Pythonでtdの中をスクレイピングしたい

前提・実現したいこと

現在、某サイトをPythonのlxmlを使ってスクレイピングしようとしています。
tdのタグ内の情報を取得したいのですが、cssselectで指定できそうなclassがないのでXpathのfollowing-siblingである単語で出たtdの次のtdを取得しています。

tdのタグの中から「奥行」とだけ書いているtdの次の「600 mm」を取り出したいのですが、「奥行」とだけ書いているtdの前に「奥行」という言葉が含まれたtdが存在しているので次のtdの「カラー」を取り出してしまいます。

良い方法はないでしょうか？

該当のソースコード

HTMLのソース

          <tr>            
            <th rowspan="9" mt:id="ATTR_ITEM_COL">商品仕様</th>                                  
            <td class="heading">
              寸法
            </td>
            <td class="yahooHighlightSearch spec">
              幅1600×奥行600×高さ700ｍｍ、引出し内形センタートレー・幅：758ｍｍ、奥行：382ｍｍ、高さ：42ｍｍ、サイドトレー・幅：322ｍｍ、奥行：382ｍｍ、高さ：42ｍｍ               
            </td>                                                
            <td class="heading">
              カラー
            </td>
            <td class="yahooHighlightSearch spec">
              メープル/ホワイト               
            </td>                                    
          </tr>
          <tr>
            <td class="heading">
              奥行
            </td>
            <td class="yahooHighlightSearch spec">
              600
              mm
            </td>          
            <td class="heading">
              高さ
            </td>
            <td class="yahooHighlightSearch spec">
              700
              mm
            </td>                     
          </tr>

Pythonのコード

    desk = {
        'url' : response.url,
        'title' : root.cssselect('.productTitle')[0].text_content().strip(),
        'price_num' : root.cssselect('p.priceNum > span.num')[0].text_content(),
        'price_tax' : root.cssselect('span.tax')[0].text_content(),
        'size' : root.xpath('//td[contains(., "寸法")]/following-sibling::td[1]')[0].text_content().strip(),
        'depth' : root.xpath('//td[contains(., "奥行"]/following-sibling::td[1]')[0].text_content().strip(),
        'height' : root.xpath('//td[contains(., "高さ")]/following-sibling::td[1]')[0].text_content().strip(),
        
    }

結果

{'url': '某サイト', 'title': 'プラス フラットライン 平机 引出し付き メープル/ホワイト 幅1600×奥行600×高さ700mm 1台', 'price_num': '￥18,400', 'price_tax': '￥19,872', 'depth': 'カラー', 'height': 'カラー', }

この結果のdepthとheightを'depth': '600mm', 'height': '700mm', にしたいです。
今はXpathのtd[contains(., "奥行")]のように部分一致で指定しているので、tdの中身と完全一致で指定する方法などがあれば知りたいです。
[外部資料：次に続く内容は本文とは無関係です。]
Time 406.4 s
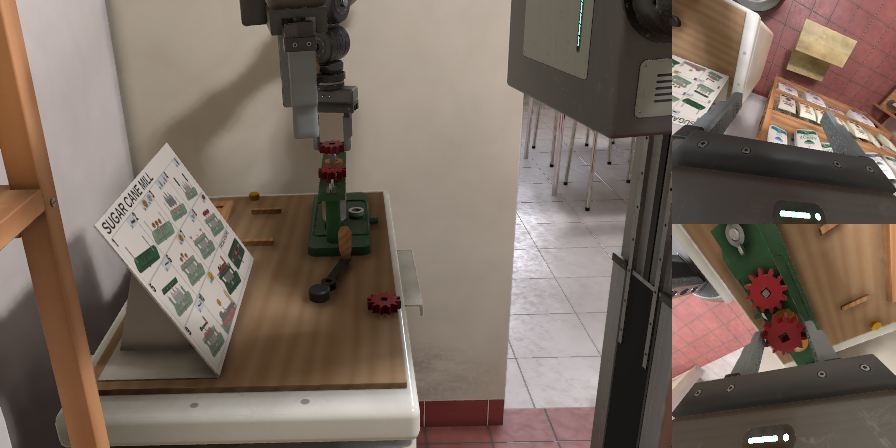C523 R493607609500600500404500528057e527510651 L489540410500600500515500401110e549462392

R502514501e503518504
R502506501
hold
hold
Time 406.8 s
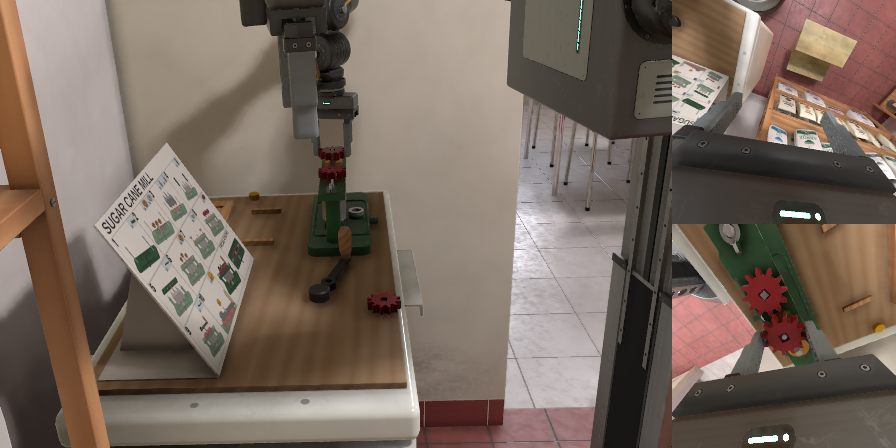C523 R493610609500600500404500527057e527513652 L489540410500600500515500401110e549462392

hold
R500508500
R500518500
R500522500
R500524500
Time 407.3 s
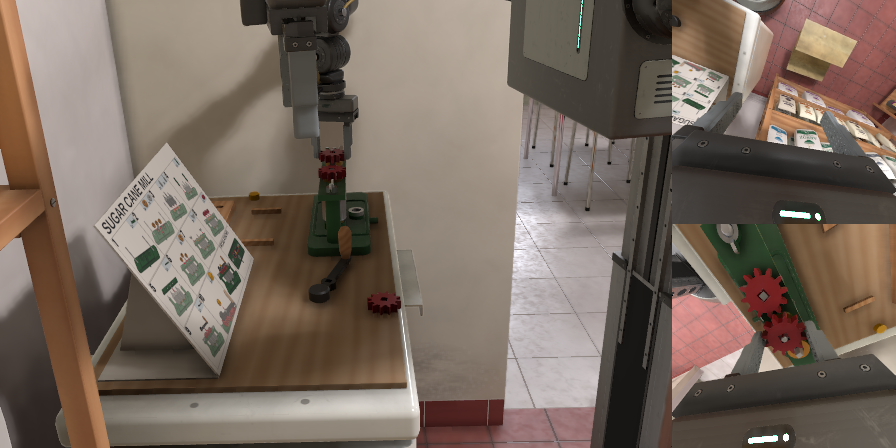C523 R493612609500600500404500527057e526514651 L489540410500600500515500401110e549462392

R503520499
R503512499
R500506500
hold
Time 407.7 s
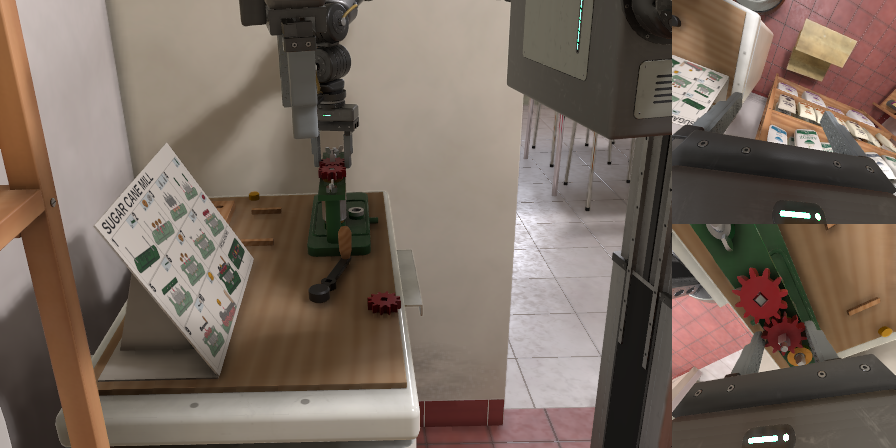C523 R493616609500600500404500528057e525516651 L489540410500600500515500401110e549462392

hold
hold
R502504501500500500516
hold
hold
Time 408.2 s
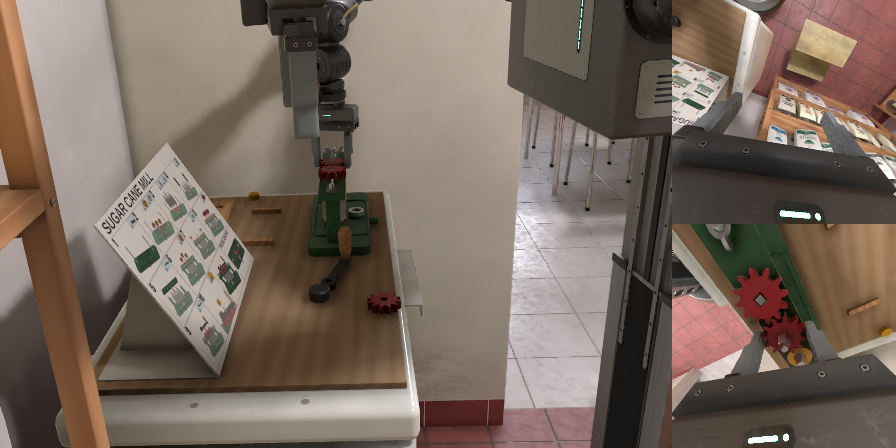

他の良い方法があれば別の方法でも構いません。

よろしくお願い致します。

行動規範の内容に同意します

回答2件

containsを使わず、=で比較してはどうでしょうか？

'//td[normalize-space(text())="奥行"]/following-sibling::td[1]'

テストはしてません。

投稿2018/07/19 02:04

otn

総合スコア86349

lxmlだけでは、html内の要素指定がキツイ(html変更あった場合の修正コストが高い)ので、BeautifulSoupを使うのはいかがでしょう？
参考:https://qiita.com/matsu0228/items/edf7dbba9b0b0246ef8f

spec_head  =  soup.find_all("td", attrs={"class": "heading"})
spec_body =  soup.find_all("td", attrs={"class": "yahooHighlightSearch"})

で、同じ要素数取れらようでしたら、

spec_head=="奥行"のインデクスが同じspec_bodyを参照することで、やりたいことが実現できるかと思います

投稿2018/07/18 21:50